People have a lot to say about it. It is in the newspapers here and on television in the hotel gym and just about everywhere you turn. It has changed how people think of America and what people feel about America’s morals.

In India, it used to be that Americans were the good guys and China was not. England, although home to much of the language and business acumen, is not loved in India due to everything bad about colonization, including the taking of the diamond in the British crown from the people in India. America had – despite its forays into foreign wars such as Vietnam and even with current drone strikes to “get the bad guys” – pretty good standing, until now.

One headline in the Hindustan Times stated, “PM may not have cell phone but the U.S. can still spy on him.” The subheadline declared, “His closest aides are tech savvy, could be under NSA scanner.” The article states, “The U.S. intelligence community has undergone major reforms because of two epochal moments. One is the 9/11 attack and the other is the May 1998 nuclear test by India. U.S. intelligence, and particularly the NSA, missed the tests and have been desperate to gather insights into Indian politics, economy and strategic issues.” The article then delineates which of the prime minister’s deputies have cell phones and use email, so they’re therefore targets of the NSA. It goes on to say how email servers may have been used by the NSA as well.

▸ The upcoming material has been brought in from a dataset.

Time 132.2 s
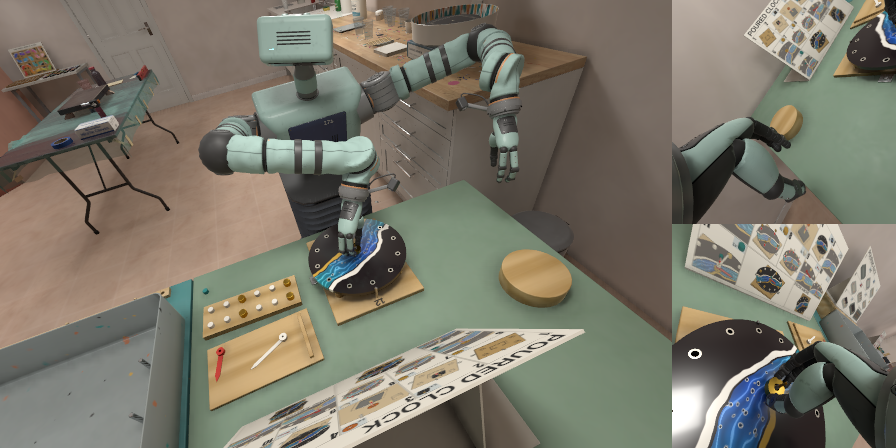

I was asked repeatedly by people why the NSA would spy on world leaders and how America was going to recover from this. Most people in India have a high regard for the actions of Mr. Snowden in revealing just how intrusive the U.S. has been to the rest of the world. It is not that they were surprised that the U.S. had the capacity to spy; it was that the U.S. would have the hubris to do it with countries that are considered our friends. One man, though, told me he had friends in the American CIA, and this had been going on for years.

The newspapers and television have been giving this a ton of ink and space. Sunday’s newspapers had various wire services material from the U.S. and around the world. It trumped the recent hangings in Iran, which usually get a fair amount of ink in this part of the world. A Sunday headline read, “Surveillance comes in form the cold,” and included the full article by David Sanger. It contained a graphic of the history of the NSA and rated higher in the newspaper than President Obama talking about China and India out-educating the United States.

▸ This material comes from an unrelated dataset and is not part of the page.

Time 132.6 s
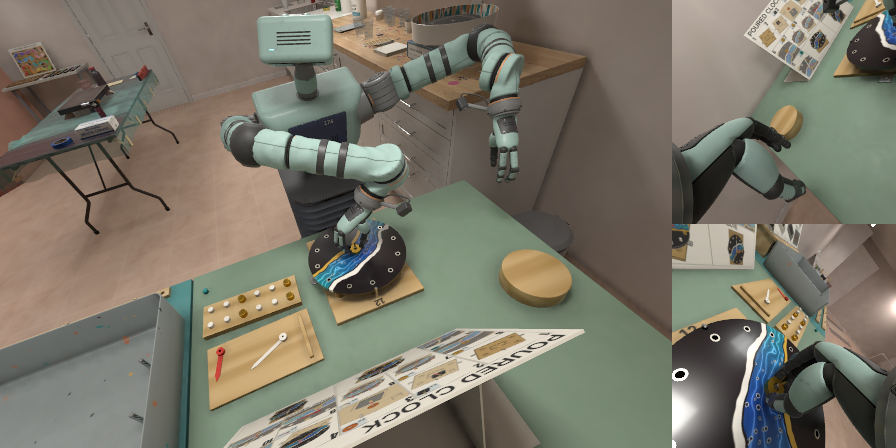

People are not surprised by the technology that our government is using, and most people expect that tuning in on Internet-browsing habits or listening into phone calls is expected. What is surprising is that leaders from around the world routinely had their conversations tapped. Clearly this kind of method of garnering information made it into the presidential daily briefing and has been taking place beginning at the least under George W. Bush’s tenure.

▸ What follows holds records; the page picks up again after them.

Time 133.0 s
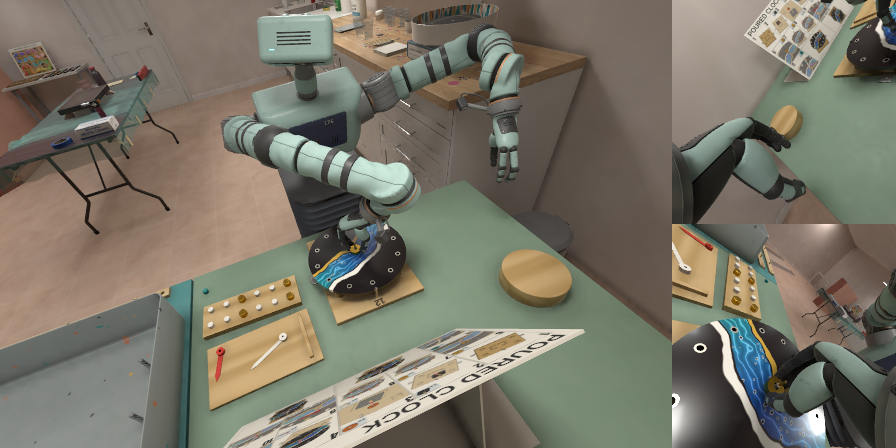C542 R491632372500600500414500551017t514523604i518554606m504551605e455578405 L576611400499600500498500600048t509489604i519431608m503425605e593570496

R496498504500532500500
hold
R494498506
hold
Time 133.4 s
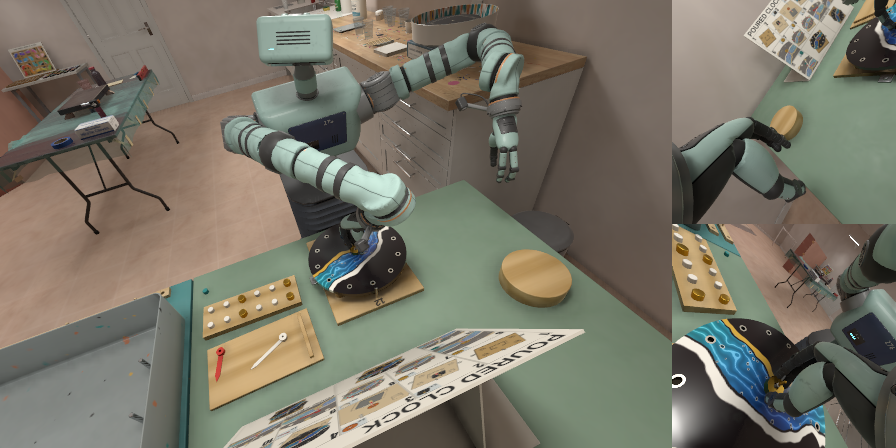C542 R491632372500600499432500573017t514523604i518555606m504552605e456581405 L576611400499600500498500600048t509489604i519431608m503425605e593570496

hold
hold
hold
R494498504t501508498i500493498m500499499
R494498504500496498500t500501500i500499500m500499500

How is it that neither the president nor vice president in either administration did not face consequences? Do we really need to know how the president of Brazil is running her country? Will the phone calls of the German chancellor really shed much information on terrorists that they are not already willing to share? Did anyone think about the negatives of our allies finding out about their phones and emails being tapped? To what end?

We need to begin to look at our morals as a country and have a real debate on the direction of our country.

Drone attacks? Tapping phones of world leaders? Is that how we want to be known? Is that who we are as a country?

These are important questions, and we need to have a policy based in a morality that most Americans can believe in and subscribe to. It is what made us the leader in democracy in the world and is what made 1900-2000 “The American century.”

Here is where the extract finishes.